Hacker News new | ask | show | jobs
by 0xFFFE 1287 days ago
It appears the problem existed before the lila3 was deployed on 11/22. If you notice the GC graph. The number of GC cycles/minute kept increasing gradually starting on 11/10 and almost doubling on 11/21. The 11/22 deployment of lila3 reset the graph and since you have been restarting everyday since, we can't see the growth of more than a day. My wild hunch is a code push on 11/10 causing a memory leak, worth checking in my opinion.
2 comments

I haven't looked at the graphs, but they updated netty to 4.1.85.Final on 2022-11-10.

https://netty.io/news/2022/11/09/4-1-85-Final.html mentions that a potential memory leak was fixed. In includes a debug log warning of the leak; but enabling debug logging may be a no-no.
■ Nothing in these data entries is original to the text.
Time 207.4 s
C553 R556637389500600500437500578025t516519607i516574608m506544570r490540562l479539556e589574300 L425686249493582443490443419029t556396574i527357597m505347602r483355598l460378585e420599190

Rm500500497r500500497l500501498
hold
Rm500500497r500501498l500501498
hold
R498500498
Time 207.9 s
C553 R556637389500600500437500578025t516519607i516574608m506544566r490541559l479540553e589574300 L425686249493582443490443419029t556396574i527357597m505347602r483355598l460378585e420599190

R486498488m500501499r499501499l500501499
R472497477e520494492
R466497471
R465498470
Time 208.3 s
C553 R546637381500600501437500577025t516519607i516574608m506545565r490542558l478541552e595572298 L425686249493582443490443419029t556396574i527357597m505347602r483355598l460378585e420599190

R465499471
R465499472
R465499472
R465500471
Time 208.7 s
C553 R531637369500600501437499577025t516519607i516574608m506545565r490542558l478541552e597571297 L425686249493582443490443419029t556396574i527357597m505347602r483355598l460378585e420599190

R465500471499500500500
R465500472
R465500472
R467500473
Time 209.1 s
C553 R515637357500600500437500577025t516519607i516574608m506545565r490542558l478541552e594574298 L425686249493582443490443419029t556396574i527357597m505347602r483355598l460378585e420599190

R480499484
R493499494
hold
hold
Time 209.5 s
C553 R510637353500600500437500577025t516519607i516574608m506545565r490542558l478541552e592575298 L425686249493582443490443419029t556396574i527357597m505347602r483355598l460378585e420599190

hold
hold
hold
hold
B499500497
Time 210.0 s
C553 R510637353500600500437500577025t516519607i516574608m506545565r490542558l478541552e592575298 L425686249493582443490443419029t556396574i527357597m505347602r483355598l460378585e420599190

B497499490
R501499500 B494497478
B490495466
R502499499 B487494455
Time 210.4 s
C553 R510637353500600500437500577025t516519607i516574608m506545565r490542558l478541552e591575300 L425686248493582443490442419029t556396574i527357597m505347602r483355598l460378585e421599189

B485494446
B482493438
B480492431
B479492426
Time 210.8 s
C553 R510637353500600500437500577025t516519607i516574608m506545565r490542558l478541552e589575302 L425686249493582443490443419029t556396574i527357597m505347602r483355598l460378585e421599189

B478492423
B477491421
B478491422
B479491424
Perhaps could be worth reverting that and see if there's any change. Sounds cheap and harmless.

Netty is a super complex and also super poorly documented project. I did weeks of exploration and found these JVM args:

      -Dio.netty.allocator.numDirectArenas=0
      -Dio.netty.noPreferDirect=true
      -Dio.netty.noUnsafe=true
work pretty well for us on any HTTP server. They slightly reduce performance as HTTP pool is weaker, but deceases memory usage by 25-40%, also eliminated one of a few memory leaks in an older version of KeyCloak.
there were no deployments near 11/10, according to that graph - they also say in the blog that scala2 could go for two weeks without restart, so theyre presumably aware of some sort of memory management issues they're just okay with it.